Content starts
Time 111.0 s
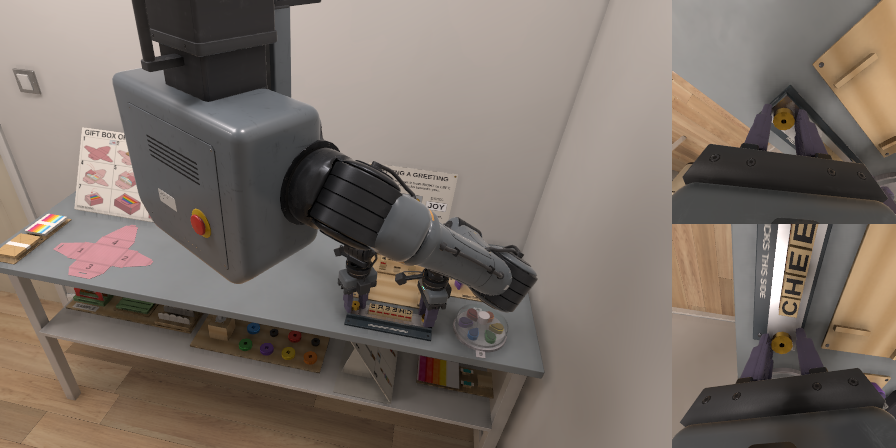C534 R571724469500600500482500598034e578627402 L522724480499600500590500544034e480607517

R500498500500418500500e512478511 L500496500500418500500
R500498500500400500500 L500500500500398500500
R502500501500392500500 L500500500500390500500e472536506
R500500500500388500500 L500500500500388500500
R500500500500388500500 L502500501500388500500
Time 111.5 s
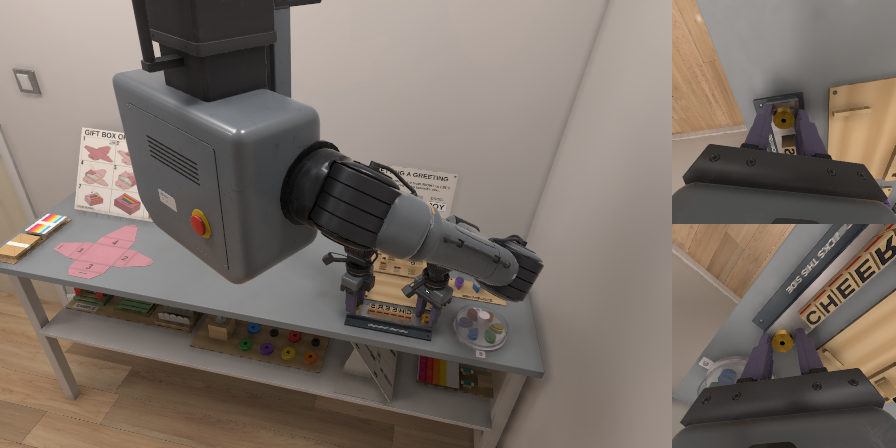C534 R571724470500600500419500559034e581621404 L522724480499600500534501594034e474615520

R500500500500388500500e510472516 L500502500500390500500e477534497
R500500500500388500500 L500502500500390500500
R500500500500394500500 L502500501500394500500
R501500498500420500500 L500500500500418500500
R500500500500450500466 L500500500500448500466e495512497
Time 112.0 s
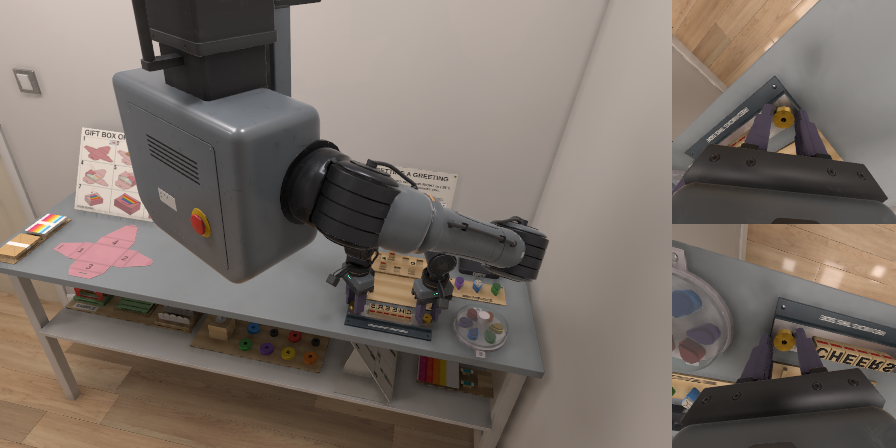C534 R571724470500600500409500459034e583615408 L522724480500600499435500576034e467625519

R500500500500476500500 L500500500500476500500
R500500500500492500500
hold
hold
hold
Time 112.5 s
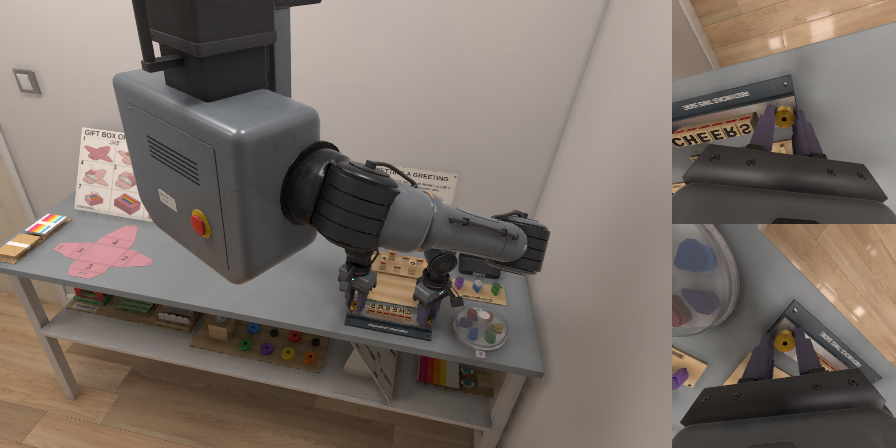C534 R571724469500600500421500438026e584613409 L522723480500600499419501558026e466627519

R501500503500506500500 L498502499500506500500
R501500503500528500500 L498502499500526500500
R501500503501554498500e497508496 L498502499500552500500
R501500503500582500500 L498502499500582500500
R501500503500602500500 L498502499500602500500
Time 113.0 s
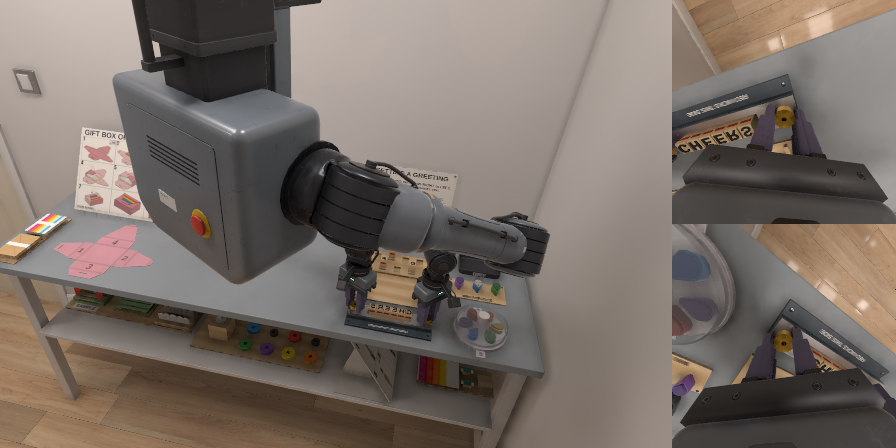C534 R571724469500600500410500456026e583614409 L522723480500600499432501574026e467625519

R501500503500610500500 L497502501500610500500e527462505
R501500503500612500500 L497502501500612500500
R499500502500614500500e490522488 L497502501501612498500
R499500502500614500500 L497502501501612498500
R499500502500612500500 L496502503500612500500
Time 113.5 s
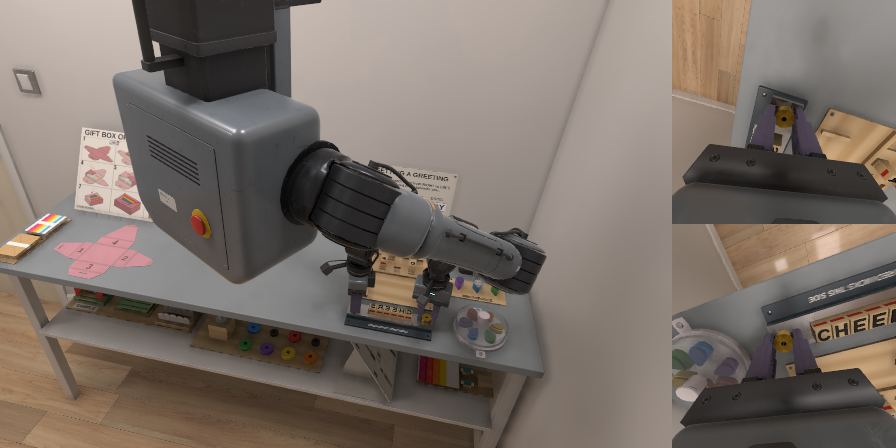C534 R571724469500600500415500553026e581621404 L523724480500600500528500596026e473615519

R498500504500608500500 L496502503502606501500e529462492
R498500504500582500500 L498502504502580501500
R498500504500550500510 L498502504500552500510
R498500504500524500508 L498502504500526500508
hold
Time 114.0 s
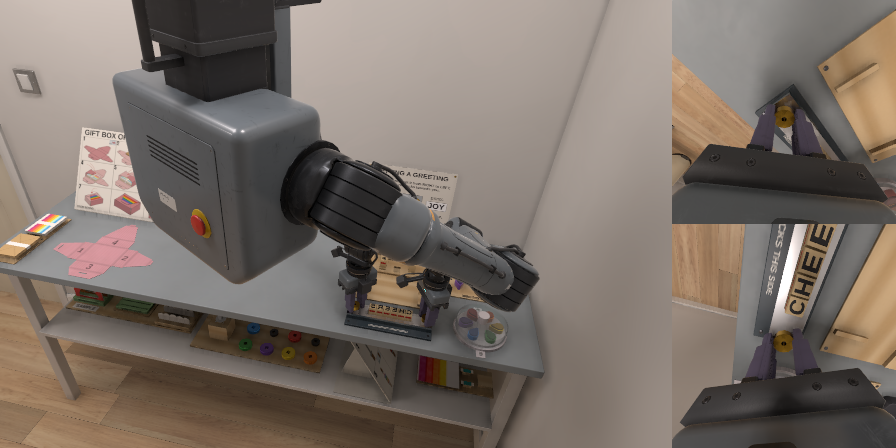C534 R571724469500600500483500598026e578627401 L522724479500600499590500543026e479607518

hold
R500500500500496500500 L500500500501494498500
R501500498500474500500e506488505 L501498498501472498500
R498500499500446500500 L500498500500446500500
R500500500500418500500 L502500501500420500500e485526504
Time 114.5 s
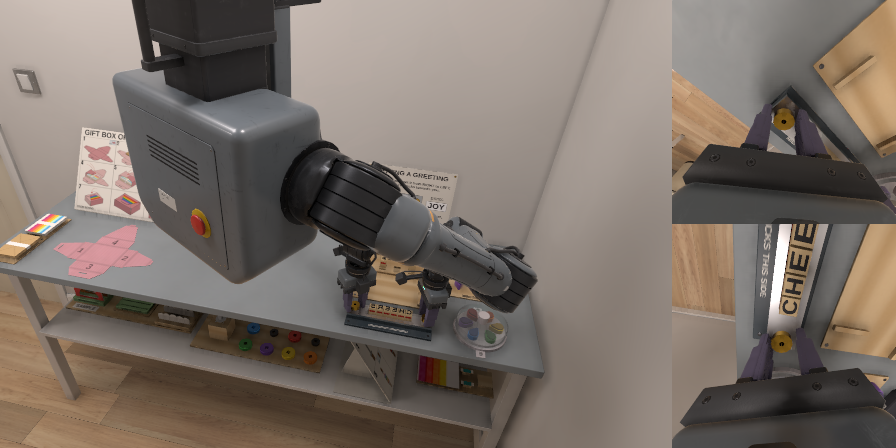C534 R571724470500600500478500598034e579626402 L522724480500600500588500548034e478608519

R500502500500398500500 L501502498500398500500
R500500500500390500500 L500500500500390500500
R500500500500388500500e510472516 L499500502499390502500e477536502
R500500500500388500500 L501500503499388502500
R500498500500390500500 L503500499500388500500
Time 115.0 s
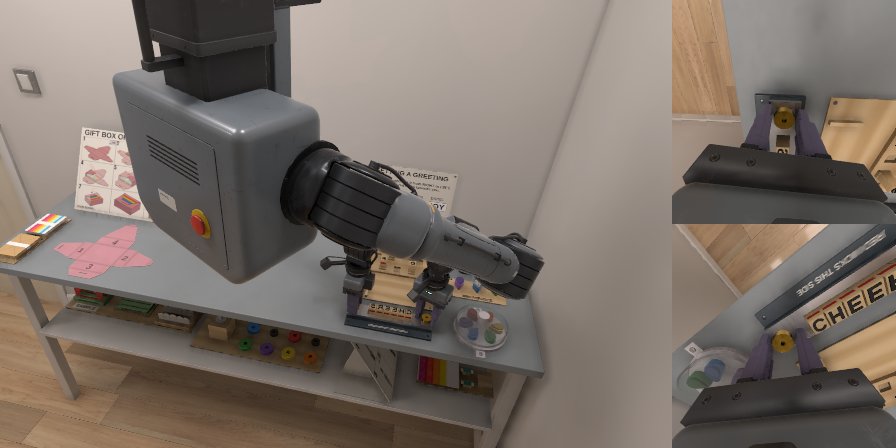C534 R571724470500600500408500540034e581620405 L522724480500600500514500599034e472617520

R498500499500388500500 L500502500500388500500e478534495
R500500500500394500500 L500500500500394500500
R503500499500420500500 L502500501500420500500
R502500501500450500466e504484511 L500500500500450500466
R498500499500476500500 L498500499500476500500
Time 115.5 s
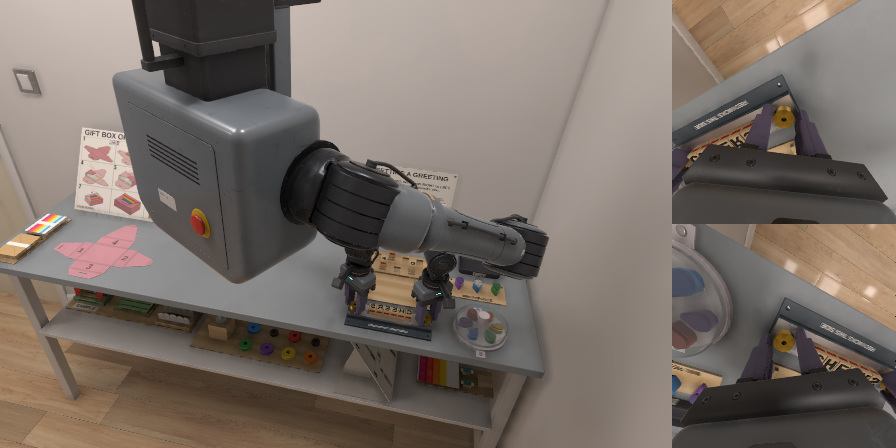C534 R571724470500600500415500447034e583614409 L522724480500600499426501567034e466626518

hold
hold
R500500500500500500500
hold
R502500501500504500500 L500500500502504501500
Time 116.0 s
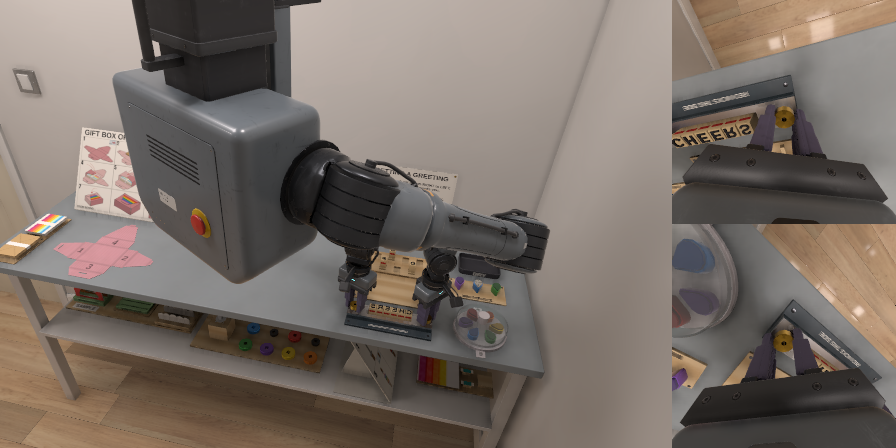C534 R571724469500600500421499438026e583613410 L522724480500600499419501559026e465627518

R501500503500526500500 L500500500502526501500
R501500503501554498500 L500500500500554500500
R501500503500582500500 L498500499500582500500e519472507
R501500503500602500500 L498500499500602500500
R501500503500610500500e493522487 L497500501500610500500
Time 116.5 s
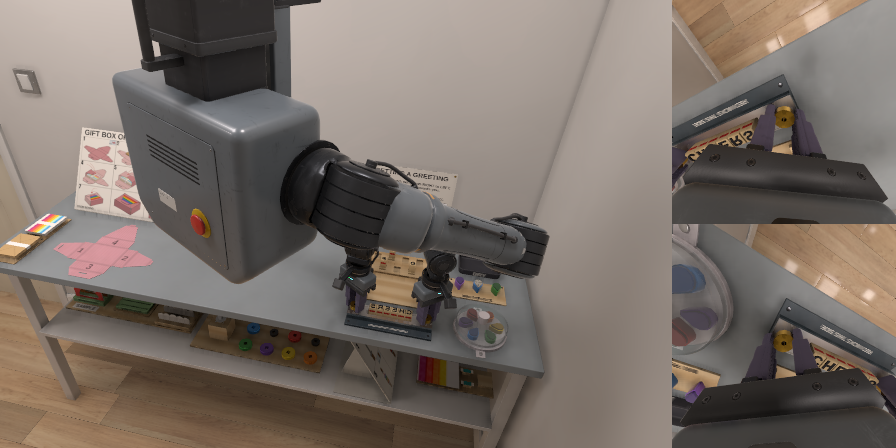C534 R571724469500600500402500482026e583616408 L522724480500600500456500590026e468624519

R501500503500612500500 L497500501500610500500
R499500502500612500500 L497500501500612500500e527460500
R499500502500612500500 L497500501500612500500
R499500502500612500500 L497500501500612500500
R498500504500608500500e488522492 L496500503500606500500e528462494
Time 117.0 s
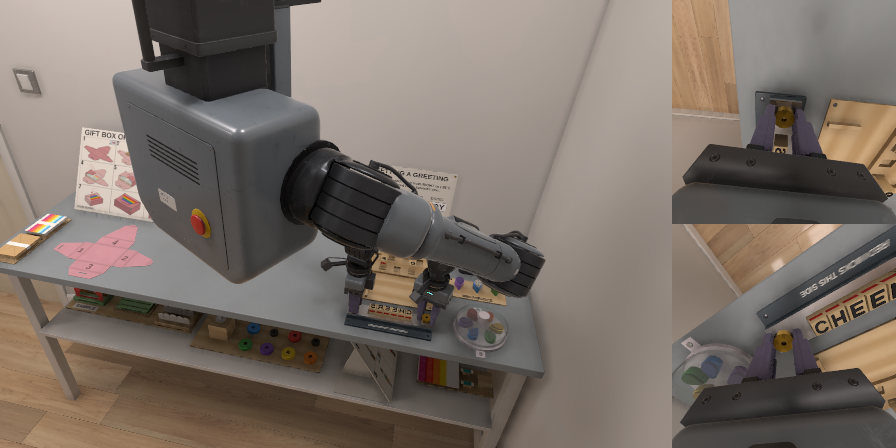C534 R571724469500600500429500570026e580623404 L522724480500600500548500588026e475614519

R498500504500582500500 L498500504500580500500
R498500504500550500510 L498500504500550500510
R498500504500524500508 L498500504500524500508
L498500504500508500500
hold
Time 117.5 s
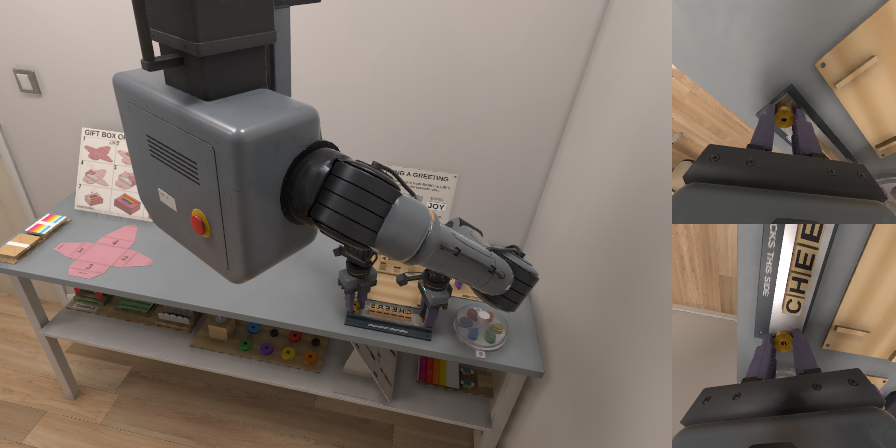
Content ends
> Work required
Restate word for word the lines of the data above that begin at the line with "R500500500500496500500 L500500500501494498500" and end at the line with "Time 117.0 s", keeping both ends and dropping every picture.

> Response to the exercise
R500500500500496500500 L500500500501494498500
R501500498500474500500e506488505 L501498498501472498500
R498500499500446500500 L500498500500446500500
R500500500500418500500 L502500501500420500500e485526504
Time 114.5 s
C534 R571724470500600500478500598034e579626402 L522724480500600500588500548034e478608519

R500502500500398500500 L501502498500398500500
R500500500500390500500 L500500500500390500500
R500500500500388500500e510472516 L499500502499390502500e477536502
R500500500500388500500 L501500503499388502500
R500498500500390500500 L503500499500388500500
Time 115.0 s
C534 R571724470500600500408500540034e581620405 L522724480500600500514500599034e472617520

R498500499500388500500 L500502500500388500500e478534495
R500500500500394500500 L500500500500394500500
R503500499500420500500 L502500501500420500500
R502500501500450500466e504484511 L500500500500450500466
R498500499500476500500 L498500499500476500500
Time 115.5 s
C534 R571724470500600500415500447034e583614409 L522724480500600499426501567034e466626518

hold
hold
R500500500500500500500
hold
R502500501500504500500 L500500500502504501500
Time 116.0 s
C534 R571724469500600500421499438026e583613410 L522724480500600499419501559026e465627518

R501500503500526500500 L500500500502526501500
R501500503501554498500 L500500500500554500500
R501500503500582500500 L498500499500582500500e519472507
R501500503500602500500 L498500499500602500500
R501500503500610500500e493522487 L497500501500610500500
Time 116.5 s
C534 R571724469500600500402500482026e583616408 L522724480500600500456500590026e468624519

R501500503500612500500 L497500501500610500500
R499500502500612500500 L497500501500612500500e527460500
R499500502500612500500 L497500501500612500500
R499500502500612500500 L497500501500612500500
R498500504500608500500e488522492 L496500503500606500500e528462494
Time 117.0 s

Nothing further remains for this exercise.